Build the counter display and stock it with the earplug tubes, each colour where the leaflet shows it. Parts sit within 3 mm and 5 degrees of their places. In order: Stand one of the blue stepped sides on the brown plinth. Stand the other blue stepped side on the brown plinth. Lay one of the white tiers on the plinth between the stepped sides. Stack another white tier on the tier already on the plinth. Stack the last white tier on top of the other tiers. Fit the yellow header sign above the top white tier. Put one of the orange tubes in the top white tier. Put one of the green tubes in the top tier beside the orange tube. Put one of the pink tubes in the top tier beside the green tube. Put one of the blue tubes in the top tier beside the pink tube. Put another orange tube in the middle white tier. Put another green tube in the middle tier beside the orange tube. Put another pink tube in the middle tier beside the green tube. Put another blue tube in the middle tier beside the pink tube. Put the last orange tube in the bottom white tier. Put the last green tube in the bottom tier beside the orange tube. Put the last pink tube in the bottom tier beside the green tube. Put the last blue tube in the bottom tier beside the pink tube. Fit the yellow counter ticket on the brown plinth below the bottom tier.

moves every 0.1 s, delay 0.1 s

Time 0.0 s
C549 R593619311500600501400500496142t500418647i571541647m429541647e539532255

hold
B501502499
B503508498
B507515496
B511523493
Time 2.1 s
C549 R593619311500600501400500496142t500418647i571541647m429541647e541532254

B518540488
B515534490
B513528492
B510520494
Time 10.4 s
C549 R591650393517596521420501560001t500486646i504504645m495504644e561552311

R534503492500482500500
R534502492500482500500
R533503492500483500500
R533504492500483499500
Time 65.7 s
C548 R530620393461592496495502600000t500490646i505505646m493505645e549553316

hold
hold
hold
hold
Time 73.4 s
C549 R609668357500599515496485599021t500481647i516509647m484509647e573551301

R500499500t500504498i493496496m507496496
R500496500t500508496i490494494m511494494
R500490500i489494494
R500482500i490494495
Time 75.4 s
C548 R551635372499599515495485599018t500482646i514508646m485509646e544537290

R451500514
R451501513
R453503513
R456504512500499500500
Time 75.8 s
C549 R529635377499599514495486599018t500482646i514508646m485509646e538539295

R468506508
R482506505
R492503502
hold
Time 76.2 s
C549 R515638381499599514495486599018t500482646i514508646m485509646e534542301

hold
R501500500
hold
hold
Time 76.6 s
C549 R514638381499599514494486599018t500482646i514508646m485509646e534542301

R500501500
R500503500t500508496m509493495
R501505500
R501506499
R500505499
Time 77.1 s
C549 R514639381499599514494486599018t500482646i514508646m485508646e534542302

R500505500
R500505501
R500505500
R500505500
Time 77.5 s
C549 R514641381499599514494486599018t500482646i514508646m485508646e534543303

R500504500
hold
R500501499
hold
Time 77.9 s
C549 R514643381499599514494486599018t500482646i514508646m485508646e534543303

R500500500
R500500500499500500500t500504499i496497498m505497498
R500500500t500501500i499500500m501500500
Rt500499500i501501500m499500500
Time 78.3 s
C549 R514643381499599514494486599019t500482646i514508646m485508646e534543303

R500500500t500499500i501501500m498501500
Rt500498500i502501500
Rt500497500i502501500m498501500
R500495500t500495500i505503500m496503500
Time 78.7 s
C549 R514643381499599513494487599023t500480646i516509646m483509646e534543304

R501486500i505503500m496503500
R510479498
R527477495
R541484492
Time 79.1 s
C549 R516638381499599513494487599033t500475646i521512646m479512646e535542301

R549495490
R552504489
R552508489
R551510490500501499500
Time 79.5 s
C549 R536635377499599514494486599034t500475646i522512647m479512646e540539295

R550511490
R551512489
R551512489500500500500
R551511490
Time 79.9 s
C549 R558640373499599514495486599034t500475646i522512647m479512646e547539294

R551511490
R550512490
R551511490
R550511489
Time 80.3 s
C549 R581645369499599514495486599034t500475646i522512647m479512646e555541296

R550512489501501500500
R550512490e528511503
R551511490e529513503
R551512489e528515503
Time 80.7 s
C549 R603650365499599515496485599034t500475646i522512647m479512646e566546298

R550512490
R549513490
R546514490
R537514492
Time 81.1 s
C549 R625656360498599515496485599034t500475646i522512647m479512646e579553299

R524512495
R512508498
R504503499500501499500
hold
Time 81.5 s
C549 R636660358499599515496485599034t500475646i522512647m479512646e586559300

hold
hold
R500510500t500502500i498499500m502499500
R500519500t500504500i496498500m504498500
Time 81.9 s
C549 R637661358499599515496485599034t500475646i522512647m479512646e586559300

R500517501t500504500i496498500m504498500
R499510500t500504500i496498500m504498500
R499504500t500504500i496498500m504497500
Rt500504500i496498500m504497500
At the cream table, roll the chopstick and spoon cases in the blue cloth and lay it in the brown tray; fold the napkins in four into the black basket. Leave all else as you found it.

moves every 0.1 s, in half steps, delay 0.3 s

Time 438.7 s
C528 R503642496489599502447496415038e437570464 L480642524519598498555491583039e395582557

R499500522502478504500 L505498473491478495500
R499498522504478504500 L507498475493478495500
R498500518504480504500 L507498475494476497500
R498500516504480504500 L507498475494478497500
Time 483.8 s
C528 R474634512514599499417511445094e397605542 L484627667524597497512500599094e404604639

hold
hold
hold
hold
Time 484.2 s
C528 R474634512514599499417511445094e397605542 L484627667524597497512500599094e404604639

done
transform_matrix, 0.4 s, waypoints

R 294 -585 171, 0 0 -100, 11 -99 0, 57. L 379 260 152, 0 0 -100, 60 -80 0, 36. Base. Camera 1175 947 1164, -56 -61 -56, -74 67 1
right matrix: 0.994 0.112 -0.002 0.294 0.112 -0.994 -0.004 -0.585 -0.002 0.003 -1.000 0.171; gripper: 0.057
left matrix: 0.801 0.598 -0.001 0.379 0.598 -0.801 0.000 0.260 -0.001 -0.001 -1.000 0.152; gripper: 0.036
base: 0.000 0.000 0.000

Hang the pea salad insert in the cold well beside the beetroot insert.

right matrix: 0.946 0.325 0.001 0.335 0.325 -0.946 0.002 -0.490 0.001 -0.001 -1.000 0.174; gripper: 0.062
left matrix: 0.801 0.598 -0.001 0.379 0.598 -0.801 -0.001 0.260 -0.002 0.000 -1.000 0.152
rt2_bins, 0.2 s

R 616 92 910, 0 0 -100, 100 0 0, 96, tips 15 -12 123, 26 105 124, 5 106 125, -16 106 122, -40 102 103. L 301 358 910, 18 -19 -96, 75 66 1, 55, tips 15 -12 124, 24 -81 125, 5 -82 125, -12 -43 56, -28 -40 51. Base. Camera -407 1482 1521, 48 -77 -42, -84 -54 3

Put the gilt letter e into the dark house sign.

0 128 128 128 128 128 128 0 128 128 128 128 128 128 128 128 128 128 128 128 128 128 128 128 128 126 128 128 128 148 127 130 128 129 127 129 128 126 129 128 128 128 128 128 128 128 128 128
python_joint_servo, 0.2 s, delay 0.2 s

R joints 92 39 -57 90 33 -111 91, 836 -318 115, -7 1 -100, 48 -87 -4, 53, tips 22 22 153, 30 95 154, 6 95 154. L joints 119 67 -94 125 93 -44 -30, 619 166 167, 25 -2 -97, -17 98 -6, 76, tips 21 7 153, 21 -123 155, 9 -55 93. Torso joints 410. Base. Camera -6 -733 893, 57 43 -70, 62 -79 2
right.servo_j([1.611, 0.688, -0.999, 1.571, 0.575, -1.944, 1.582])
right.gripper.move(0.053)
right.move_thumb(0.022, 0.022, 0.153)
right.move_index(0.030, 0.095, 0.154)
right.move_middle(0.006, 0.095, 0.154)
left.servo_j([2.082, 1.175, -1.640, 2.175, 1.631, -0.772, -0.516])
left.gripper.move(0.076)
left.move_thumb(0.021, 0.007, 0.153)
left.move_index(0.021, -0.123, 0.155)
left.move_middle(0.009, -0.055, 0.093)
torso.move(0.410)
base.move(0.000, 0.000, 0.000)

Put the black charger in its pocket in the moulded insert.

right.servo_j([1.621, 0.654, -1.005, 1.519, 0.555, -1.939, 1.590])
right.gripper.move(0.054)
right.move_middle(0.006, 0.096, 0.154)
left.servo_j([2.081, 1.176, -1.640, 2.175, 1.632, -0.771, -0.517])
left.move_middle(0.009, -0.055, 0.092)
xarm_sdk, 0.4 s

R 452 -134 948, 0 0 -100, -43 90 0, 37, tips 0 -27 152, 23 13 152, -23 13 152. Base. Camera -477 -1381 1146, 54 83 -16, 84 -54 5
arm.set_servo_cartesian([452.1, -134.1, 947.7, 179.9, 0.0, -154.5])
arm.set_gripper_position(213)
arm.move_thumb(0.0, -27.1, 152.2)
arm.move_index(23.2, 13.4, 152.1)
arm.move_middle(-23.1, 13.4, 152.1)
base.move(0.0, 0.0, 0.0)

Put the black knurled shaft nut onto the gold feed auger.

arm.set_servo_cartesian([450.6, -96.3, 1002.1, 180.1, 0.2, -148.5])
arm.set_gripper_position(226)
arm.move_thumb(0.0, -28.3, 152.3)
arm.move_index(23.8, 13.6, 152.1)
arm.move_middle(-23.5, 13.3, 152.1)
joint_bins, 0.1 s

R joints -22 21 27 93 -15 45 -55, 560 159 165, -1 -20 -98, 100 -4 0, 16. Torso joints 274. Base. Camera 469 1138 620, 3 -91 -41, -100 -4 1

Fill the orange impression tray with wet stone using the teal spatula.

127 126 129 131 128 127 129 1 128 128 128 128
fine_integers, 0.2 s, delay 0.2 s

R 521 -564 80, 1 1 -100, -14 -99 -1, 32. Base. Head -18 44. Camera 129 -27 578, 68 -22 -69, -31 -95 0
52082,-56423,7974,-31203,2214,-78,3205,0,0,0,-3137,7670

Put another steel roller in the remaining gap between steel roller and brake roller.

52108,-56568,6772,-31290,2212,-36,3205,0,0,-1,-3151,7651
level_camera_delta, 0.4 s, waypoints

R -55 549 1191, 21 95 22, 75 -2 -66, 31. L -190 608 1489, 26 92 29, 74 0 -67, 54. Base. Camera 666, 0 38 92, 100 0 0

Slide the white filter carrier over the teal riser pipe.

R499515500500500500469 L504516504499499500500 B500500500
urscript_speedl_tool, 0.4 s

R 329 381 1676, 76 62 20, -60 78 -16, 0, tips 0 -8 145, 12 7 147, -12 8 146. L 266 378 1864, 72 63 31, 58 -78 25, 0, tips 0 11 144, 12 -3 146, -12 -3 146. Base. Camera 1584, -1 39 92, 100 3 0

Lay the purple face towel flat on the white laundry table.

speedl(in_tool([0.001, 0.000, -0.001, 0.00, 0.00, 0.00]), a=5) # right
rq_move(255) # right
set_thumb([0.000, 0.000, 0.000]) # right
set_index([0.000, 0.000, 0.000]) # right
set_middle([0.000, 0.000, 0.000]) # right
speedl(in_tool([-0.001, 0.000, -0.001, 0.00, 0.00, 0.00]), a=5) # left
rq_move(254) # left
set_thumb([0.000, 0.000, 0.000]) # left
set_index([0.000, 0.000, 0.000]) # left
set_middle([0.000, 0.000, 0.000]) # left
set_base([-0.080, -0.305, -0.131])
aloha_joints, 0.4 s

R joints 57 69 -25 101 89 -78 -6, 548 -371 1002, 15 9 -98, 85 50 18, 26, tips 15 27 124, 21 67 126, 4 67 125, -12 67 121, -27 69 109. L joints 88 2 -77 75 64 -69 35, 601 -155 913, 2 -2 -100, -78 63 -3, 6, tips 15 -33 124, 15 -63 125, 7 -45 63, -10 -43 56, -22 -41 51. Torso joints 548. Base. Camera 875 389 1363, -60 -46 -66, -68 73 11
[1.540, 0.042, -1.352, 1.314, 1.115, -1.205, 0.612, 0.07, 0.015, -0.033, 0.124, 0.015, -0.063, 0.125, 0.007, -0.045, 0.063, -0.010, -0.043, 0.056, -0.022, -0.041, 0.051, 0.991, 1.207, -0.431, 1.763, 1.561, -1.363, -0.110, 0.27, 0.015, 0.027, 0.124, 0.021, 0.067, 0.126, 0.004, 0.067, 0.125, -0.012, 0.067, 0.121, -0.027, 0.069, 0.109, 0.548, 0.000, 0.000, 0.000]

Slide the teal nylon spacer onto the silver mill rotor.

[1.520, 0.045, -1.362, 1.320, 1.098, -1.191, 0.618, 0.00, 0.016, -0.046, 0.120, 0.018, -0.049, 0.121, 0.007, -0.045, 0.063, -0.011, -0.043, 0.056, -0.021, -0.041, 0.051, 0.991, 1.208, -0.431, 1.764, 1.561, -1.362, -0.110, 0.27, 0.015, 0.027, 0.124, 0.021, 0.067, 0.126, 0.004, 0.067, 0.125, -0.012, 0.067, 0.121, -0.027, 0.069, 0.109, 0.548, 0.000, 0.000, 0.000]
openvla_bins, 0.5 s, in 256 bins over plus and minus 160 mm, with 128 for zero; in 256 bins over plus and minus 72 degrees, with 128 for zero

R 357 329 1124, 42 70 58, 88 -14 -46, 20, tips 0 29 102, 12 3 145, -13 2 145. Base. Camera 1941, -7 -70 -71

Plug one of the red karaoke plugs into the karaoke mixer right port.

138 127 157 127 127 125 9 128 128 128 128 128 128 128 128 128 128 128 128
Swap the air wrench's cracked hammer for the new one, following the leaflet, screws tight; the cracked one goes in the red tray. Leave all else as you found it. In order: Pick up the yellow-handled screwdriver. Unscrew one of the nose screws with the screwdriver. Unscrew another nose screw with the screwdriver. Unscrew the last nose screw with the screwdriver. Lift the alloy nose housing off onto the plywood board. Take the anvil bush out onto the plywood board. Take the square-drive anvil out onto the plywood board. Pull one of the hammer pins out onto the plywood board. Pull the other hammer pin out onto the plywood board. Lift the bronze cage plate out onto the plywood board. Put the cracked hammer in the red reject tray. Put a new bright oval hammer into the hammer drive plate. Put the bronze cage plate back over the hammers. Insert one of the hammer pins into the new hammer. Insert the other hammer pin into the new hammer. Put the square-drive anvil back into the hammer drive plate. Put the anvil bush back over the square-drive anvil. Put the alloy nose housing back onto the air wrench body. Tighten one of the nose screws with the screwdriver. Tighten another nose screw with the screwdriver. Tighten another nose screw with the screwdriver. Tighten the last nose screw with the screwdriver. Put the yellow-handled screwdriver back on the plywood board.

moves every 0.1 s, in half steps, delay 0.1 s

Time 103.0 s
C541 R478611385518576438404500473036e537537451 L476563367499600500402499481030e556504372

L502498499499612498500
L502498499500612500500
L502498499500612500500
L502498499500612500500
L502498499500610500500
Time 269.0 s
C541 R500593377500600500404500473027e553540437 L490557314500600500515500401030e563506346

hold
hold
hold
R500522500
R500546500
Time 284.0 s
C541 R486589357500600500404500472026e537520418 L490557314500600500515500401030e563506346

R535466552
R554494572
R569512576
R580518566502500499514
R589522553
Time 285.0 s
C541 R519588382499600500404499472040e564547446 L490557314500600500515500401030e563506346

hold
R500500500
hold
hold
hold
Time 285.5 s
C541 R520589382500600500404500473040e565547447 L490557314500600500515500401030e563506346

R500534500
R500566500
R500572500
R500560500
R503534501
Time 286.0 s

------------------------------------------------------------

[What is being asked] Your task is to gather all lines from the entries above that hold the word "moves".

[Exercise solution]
moves every 0.1 s, delay 0.1 s
moves every 0.1 s, in half steps, delay 0.3 s
moves every 0.1 s, in half steps, delay 0.1 s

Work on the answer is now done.